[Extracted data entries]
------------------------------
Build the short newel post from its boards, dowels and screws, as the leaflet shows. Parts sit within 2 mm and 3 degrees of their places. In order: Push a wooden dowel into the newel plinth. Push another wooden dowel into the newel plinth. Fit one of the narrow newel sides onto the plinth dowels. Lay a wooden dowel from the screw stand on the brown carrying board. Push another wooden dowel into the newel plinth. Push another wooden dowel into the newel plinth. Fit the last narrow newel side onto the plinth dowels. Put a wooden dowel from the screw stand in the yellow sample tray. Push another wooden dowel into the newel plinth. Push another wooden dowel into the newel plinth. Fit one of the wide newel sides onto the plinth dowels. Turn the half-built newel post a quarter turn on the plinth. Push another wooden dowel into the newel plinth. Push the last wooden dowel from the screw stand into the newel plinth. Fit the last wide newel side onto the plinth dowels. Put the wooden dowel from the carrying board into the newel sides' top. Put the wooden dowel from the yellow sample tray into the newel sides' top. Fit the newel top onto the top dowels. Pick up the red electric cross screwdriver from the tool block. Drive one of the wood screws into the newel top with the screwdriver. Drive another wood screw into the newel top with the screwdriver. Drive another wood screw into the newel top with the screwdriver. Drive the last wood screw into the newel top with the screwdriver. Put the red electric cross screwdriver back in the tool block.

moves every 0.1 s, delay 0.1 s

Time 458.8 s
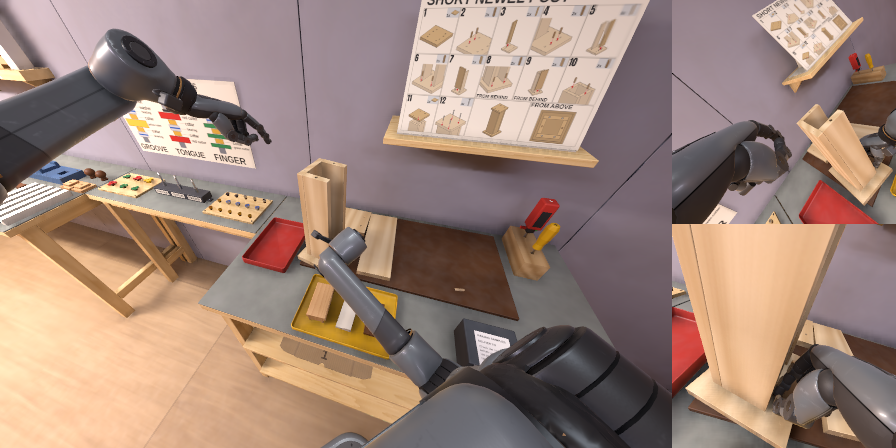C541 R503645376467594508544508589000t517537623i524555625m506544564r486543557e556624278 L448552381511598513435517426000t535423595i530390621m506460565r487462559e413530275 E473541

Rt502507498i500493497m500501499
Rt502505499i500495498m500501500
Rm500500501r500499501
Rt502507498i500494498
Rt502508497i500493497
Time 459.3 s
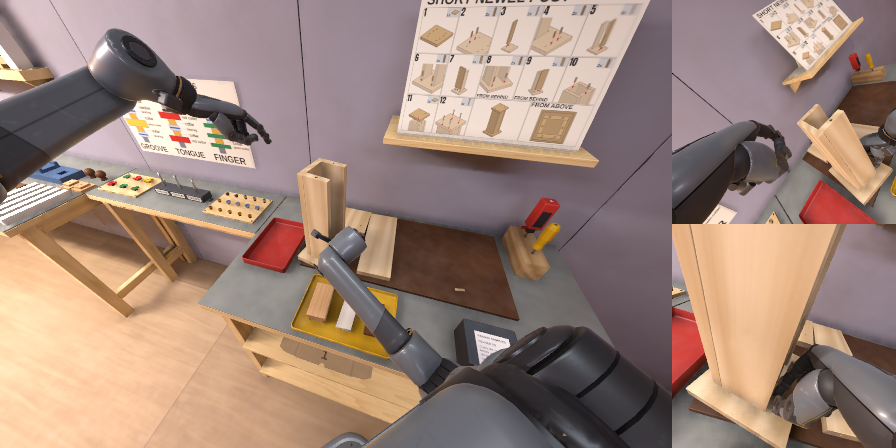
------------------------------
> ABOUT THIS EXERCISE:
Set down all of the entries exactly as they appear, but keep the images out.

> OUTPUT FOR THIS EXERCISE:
Build the short newel post from its boards, dowels and screws, as the leaflet shows. Parts sit within 2 mm and 3 degrees of their places. In order: Push a wooden dowel into the newel plinth. Push another wooden dowel into the newel plinth. Fit one of the narrow newel sides onto the plinth dowels. Lay a wooden dowel from the screw stand on the brown carrying board. Push another wooden dowel into the newel plinth. Push another wooden dowel into the newel plinth. Fit the last narrow newel side onto the plinth dowels. Put a wooden dowel from the screw stand in the yellow sample tray. Push another wooden dowel into the newel plinth. Push another wooden dowel into the newel plinth. Fit one of the wide newel sides onto the plinth dowels. Turn the half-built newel post a quarter turn on the plinth. Push another wooden dowel into the newel plinth. Push the last wooden dowel from the screw stand into the newel plinth. Fit the last wide newel side onto the plinth dowels. Put the wooden dowel from the carrying board into the newel sides' top. Put the wooden dowel from the yellow sample tray into the newel sides' top. Fit the newel top onto the top dowels. Pick up the red electric cross screwdriver from the tool block. Drive one of the wood screws into the newel top with the screwdriver. Drive another wood screw into the newel top with the screwdriver. Drive another wood screw into the newel top with the screwdriver. Drive the last wood screw into the newel top with the screwdriver. Put the red electric cross screwdriver back in the tool block.

moves every 0.1 s, delay 0.1 s

Time 458.8 s
C541 R503645376467594508544508589000t517537623i524555625m506544564r486543557e556624278 L448552381511598513435517426000t535423595i530390621m506460565r487462559e413530275 E473541

Rt502507498i500493497m500501499
Rt502505499i500495498m500501500
Rm500500501r500499501
Rt502507498i500494498
Rt502508497i500493497
Time 459.3 s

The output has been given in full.